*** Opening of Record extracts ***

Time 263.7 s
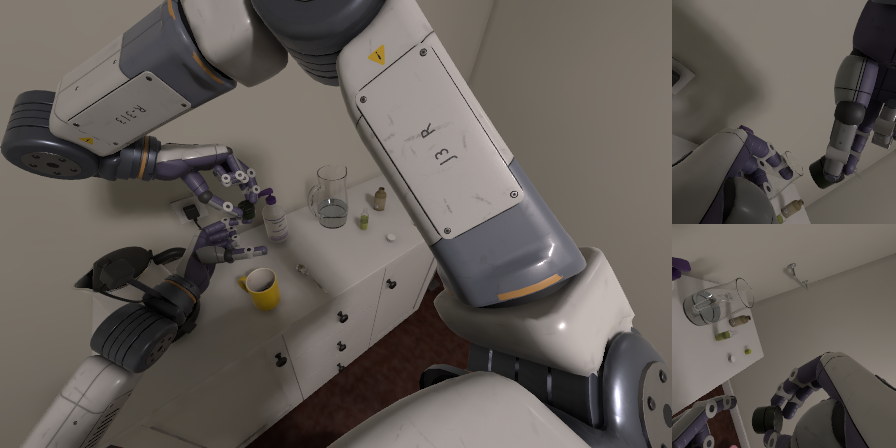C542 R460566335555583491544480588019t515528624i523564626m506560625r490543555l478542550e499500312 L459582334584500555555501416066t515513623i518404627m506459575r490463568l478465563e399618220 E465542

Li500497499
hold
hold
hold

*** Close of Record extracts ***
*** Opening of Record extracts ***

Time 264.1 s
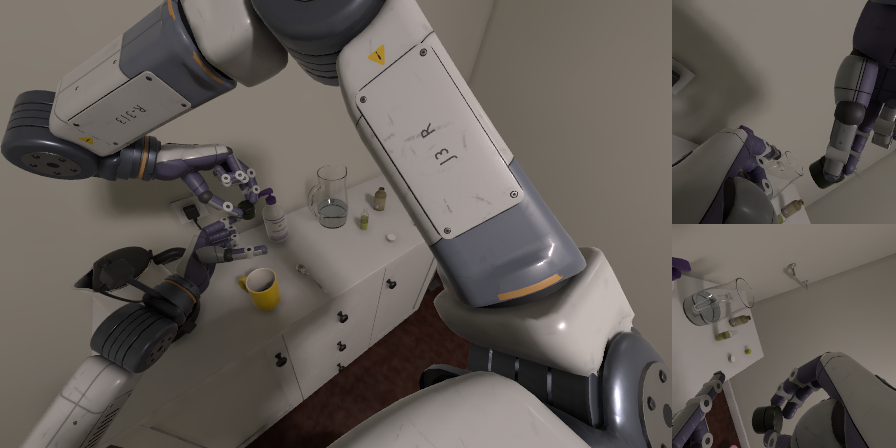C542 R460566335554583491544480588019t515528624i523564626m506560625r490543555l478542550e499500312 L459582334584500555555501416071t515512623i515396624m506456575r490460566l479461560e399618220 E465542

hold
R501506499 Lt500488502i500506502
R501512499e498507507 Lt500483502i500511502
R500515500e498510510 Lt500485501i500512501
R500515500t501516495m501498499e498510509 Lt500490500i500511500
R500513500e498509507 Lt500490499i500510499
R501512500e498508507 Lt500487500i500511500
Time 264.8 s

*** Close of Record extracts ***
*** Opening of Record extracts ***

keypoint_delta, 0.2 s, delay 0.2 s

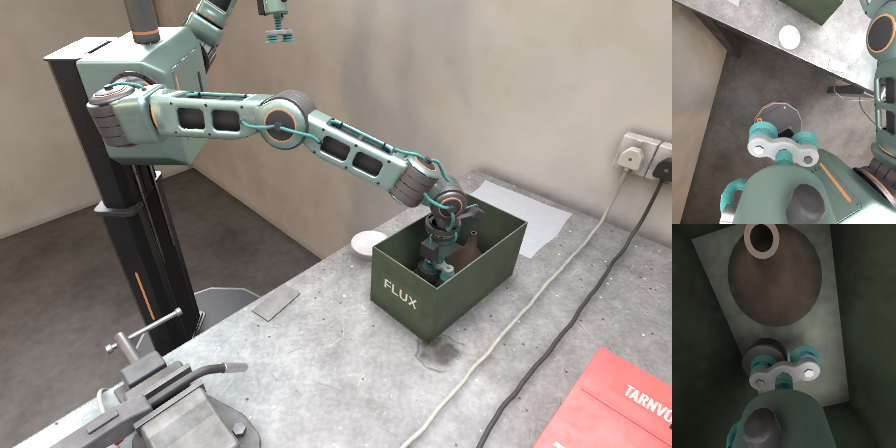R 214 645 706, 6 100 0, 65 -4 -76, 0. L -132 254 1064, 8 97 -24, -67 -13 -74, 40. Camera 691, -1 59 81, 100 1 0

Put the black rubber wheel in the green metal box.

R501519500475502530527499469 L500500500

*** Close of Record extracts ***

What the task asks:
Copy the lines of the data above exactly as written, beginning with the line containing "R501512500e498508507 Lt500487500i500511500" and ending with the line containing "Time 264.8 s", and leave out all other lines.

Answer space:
R501512500e498508507 Lt500487500i500511500
Time 264.8 s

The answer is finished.